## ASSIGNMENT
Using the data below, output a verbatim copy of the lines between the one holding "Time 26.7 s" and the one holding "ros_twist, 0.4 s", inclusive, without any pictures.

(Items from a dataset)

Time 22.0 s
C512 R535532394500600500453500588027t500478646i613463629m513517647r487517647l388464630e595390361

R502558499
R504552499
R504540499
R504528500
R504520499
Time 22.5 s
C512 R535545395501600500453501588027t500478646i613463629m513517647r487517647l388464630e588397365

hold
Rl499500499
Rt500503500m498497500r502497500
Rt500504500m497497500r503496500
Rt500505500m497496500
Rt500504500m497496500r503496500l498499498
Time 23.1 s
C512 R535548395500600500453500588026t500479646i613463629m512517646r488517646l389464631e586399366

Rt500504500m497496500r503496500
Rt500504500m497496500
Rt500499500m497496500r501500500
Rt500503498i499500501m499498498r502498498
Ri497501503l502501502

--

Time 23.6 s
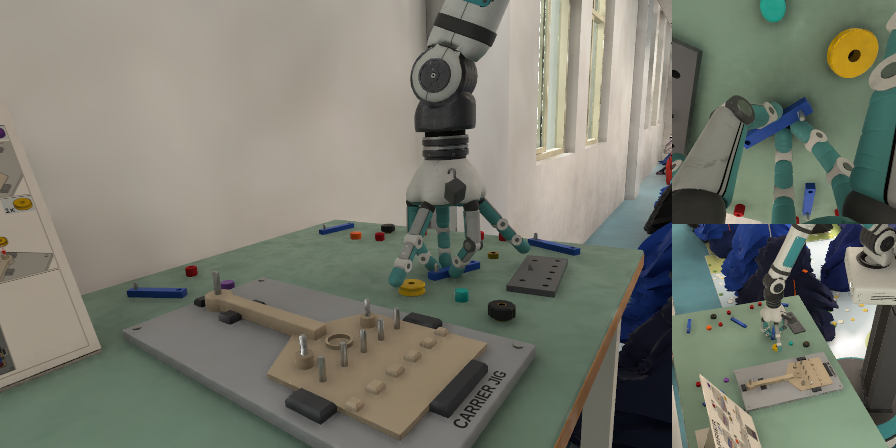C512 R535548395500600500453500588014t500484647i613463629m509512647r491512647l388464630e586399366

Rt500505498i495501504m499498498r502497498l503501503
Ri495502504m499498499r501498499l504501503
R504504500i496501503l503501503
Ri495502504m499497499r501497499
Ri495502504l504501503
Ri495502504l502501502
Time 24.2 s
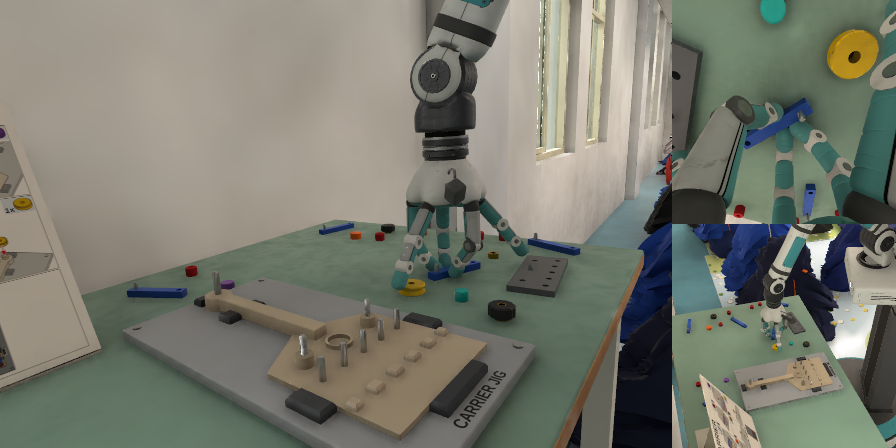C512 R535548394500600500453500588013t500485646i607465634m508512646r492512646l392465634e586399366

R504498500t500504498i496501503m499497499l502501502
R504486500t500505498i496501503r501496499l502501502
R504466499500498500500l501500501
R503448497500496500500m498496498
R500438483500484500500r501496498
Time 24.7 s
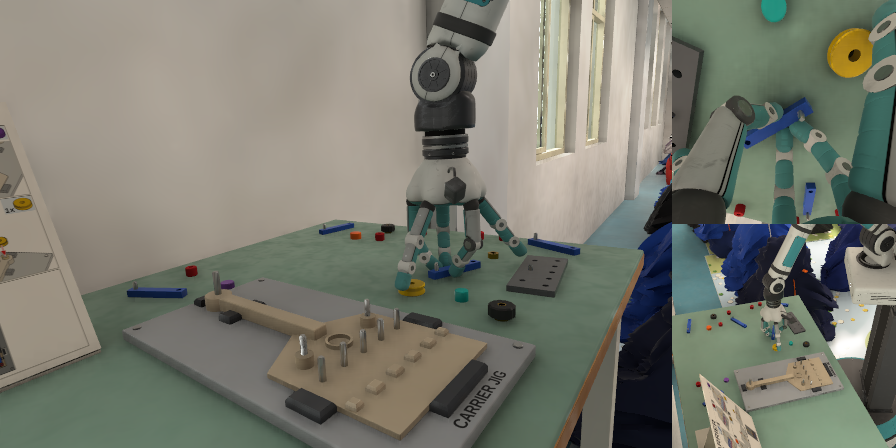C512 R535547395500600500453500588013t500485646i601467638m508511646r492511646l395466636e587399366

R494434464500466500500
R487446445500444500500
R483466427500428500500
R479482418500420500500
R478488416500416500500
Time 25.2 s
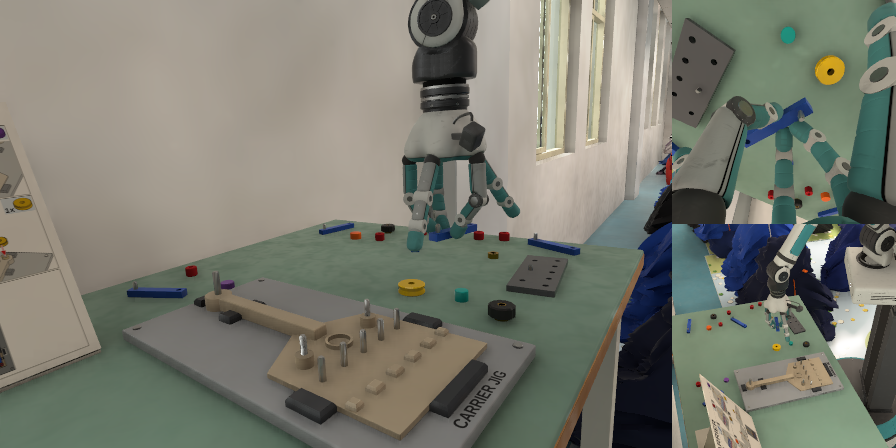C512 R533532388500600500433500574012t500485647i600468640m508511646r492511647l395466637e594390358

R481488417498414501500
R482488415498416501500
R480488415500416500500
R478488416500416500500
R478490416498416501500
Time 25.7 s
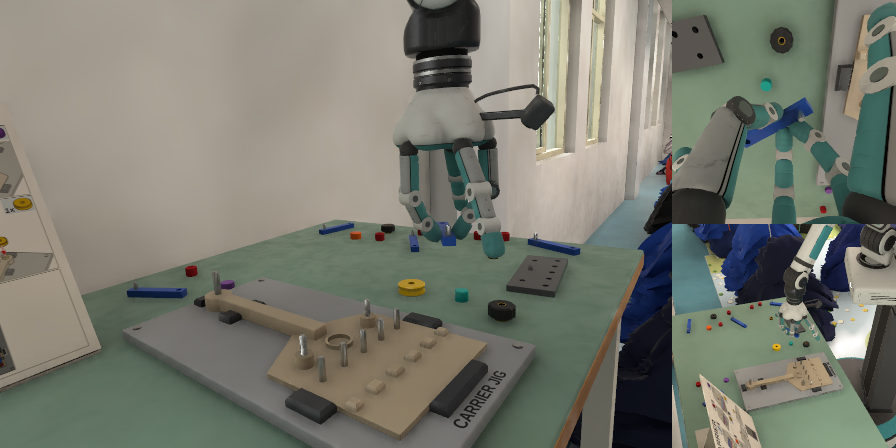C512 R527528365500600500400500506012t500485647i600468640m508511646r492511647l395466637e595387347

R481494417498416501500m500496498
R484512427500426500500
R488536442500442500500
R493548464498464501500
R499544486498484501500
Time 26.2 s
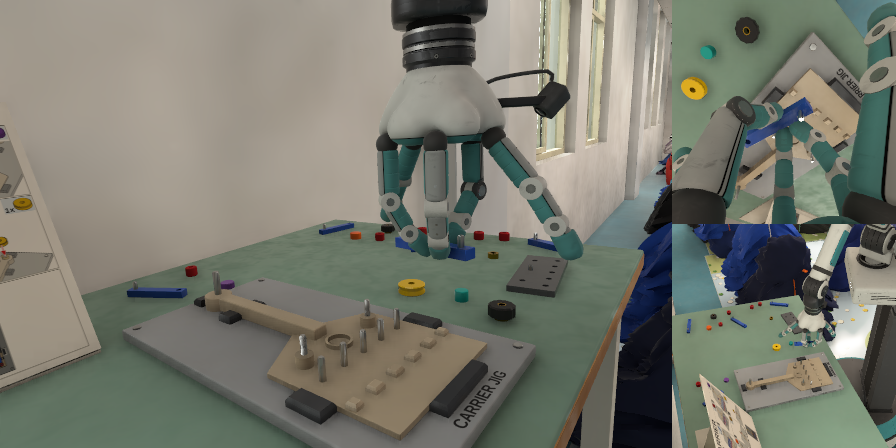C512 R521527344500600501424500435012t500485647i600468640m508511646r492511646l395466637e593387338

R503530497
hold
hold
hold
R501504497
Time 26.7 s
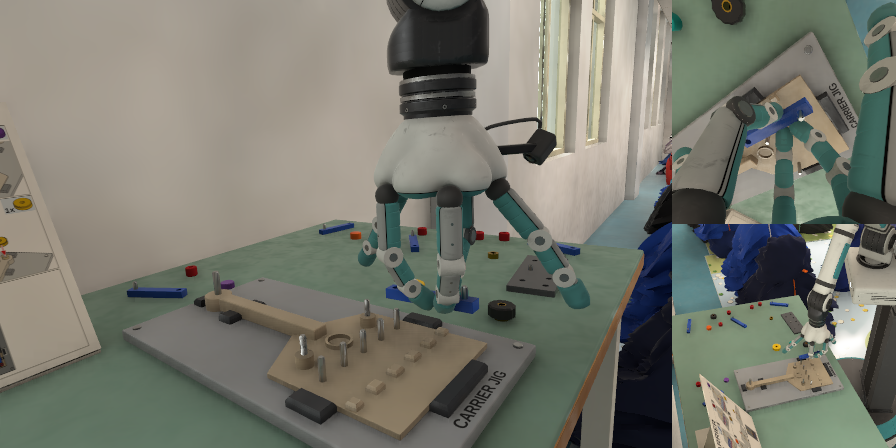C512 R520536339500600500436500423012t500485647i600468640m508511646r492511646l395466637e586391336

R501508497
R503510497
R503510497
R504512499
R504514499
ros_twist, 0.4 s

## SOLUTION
Time 26.7 s
C512 R520536339500600500436500423012t500485647i600468640m508511646r492511646l395466637e586391336

R501508497
R503510497
R503510497
R504512499
R504514499
ros_twist, 0.4 s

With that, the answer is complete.